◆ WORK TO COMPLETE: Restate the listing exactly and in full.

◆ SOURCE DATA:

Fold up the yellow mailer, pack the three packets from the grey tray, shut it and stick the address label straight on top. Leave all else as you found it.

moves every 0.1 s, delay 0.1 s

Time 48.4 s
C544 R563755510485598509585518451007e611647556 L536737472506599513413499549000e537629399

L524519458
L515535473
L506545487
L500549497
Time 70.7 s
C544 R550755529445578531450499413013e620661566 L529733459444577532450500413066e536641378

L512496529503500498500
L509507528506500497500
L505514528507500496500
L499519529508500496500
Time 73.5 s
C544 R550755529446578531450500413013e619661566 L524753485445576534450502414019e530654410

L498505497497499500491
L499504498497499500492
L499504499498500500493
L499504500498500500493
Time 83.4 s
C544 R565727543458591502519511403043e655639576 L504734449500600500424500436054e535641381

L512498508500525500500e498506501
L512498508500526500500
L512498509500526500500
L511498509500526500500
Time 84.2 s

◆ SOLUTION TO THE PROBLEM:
Fold up the yellow mailer, pack the three packets from the grey tray, shut it and stick the address label straight on top. Leave all else as you found it.

moves every 0.1 s, delay 0.1 s

Time 48.4 s
C544 R563755510485598509585518451007e611647556 L536737472506599513413499549000e537629399

L524519458
L515535473
L506545487
L500549497
Time 70.7 s
C544 R550755529445578531450499413013e620661566 L529733459444577532450500413066e536641378

L512496529503500498500
L509507528506500497500
L505514528507500496500
L499519529508500496500
Time 73.5 s
C544 R550755529446578531450500413013e619661566 L524753485445576534450502414019e530654410

L498505497497499500491
L499504498497499500492
L499504499498500500493
L499504500498500500493
Time 83.4 s
C544 R565727543458591502519511403043e655639576 L504734449500600500424500436054e535641381

L512498508500525500500e498506501
L512498508500526500500
L512498509500526500500
L511498509500526500500
Time 84.2 s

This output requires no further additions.